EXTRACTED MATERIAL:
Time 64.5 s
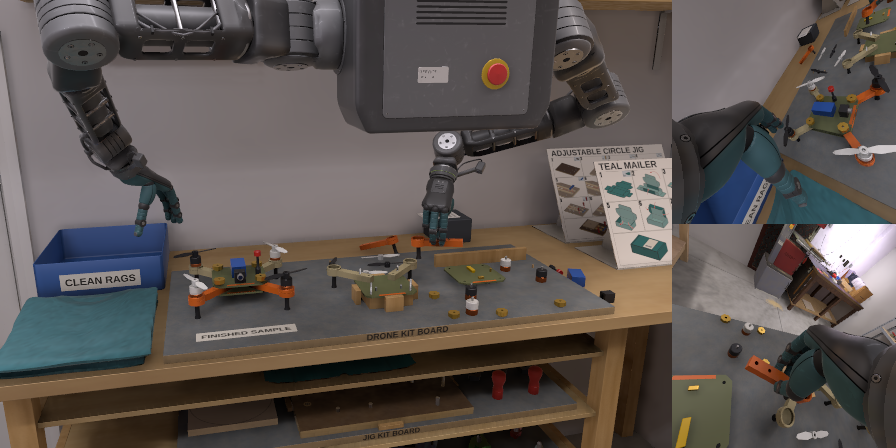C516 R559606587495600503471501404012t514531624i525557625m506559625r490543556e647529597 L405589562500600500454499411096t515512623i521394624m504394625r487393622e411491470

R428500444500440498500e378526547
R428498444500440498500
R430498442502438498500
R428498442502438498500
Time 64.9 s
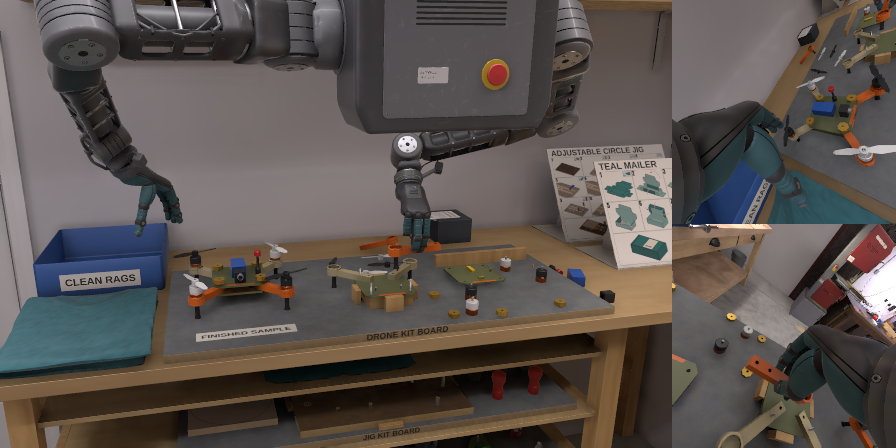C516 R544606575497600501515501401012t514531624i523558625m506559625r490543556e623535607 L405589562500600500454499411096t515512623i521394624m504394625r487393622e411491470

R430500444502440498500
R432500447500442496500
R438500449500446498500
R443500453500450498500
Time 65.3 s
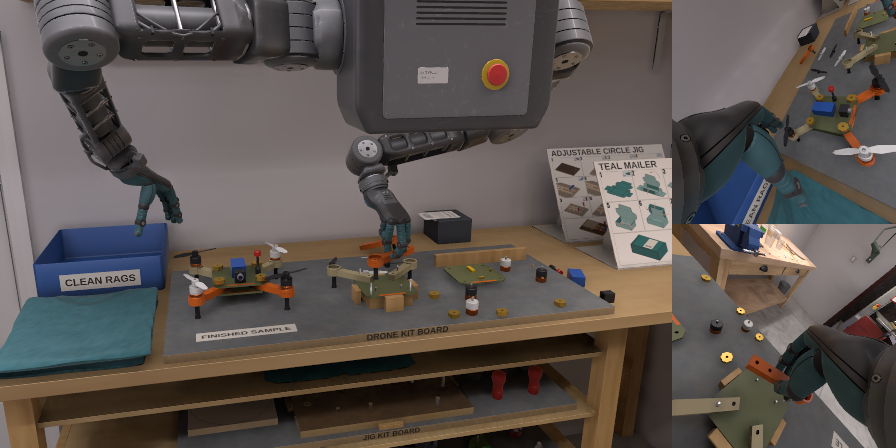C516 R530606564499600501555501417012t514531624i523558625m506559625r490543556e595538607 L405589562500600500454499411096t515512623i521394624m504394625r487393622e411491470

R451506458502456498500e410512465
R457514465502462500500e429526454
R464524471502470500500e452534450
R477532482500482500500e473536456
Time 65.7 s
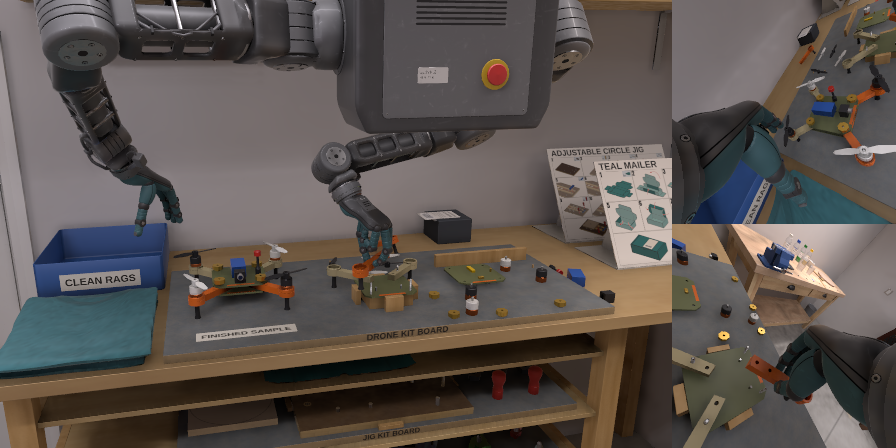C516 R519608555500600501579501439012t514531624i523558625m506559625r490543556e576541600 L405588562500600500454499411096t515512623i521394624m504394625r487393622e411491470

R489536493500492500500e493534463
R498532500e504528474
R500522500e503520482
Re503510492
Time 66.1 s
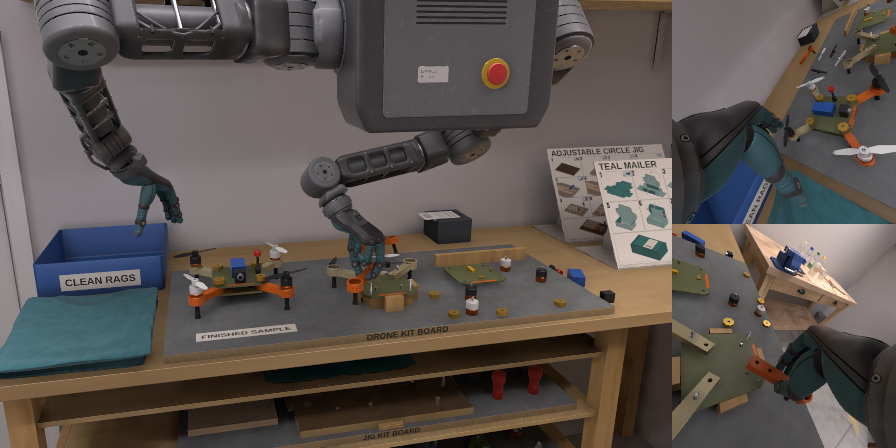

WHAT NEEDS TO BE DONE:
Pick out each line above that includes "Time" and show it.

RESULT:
Time 64.5 s
Time 64.9 s
Time 65.3 s
Time 65.7 s
Time 66.1 s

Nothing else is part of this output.